1. Species tree via concatenation
There will be two types of concatenation:
- full concatenation
- 10Mb windows
1.1 Full concatenation
The authors already provide the fully concatenated fasta file in FullConcatenation_OneCopyGenes.zip and when you unzip, you get triticeae_allindividuals_OneCopyGenes.fasta.
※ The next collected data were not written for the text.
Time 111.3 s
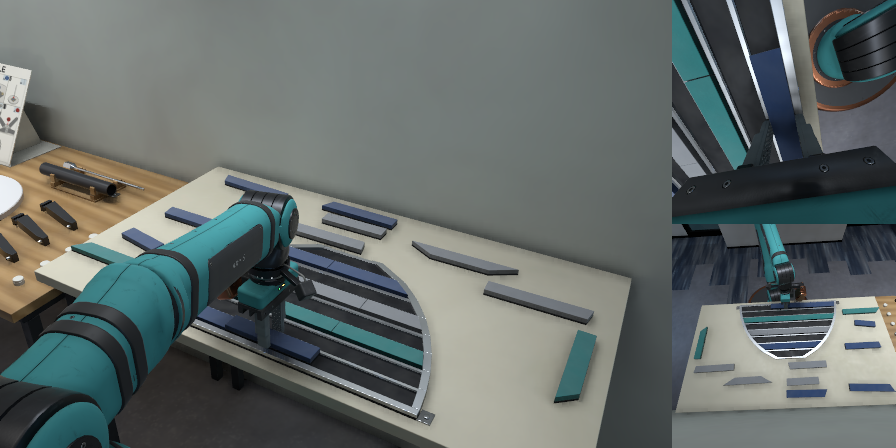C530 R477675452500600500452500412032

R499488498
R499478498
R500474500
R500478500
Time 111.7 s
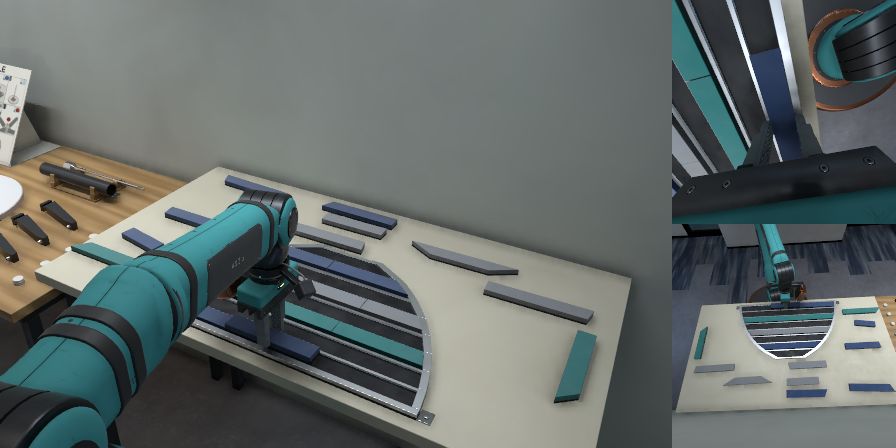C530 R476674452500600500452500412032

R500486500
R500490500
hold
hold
We will run RAxML on this file following the details in the paper: “We inferred the phylogeny from this supermatrix with RAxML v8 using the GTR+Γ4 model and the fast-bootstrap option”.
Note that RAxML will save output files in the folder where the data is, so we will run the command in the data/Wheat_Relative_History_Data_Glemin_et_al folder:
raxml-ng --msa triticeae_allindividuals_OneCopyGenes.fasta --model GTR+G4
Note that this will take ~24 hours to run.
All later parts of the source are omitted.